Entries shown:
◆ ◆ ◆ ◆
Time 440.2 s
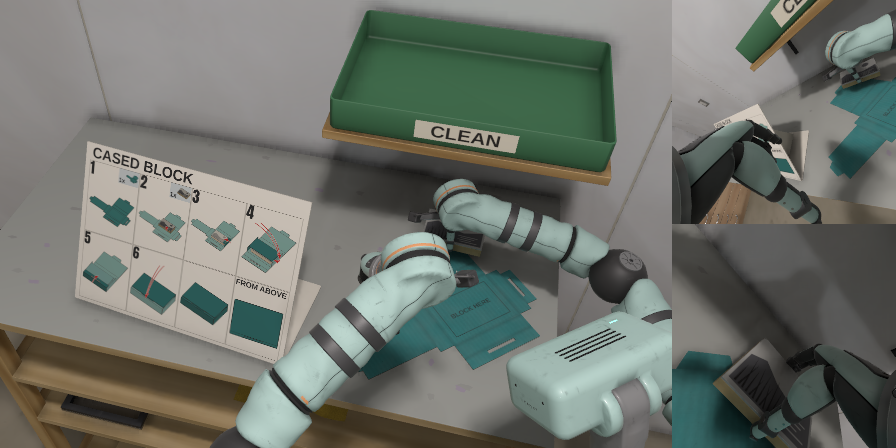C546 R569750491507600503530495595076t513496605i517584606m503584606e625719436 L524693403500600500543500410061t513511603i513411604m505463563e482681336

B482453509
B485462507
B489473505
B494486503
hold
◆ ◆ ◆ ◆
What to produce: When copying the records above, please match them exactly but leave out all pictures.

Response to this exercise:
Time 440.2 s
C546 R569750491507600503530495595076t513496605i517584606m503584606e625719436 L524693403500600500543500410061t513511603i513411604m505463563e482681336

B482453509
B485462507
B489473505
B494486503
hold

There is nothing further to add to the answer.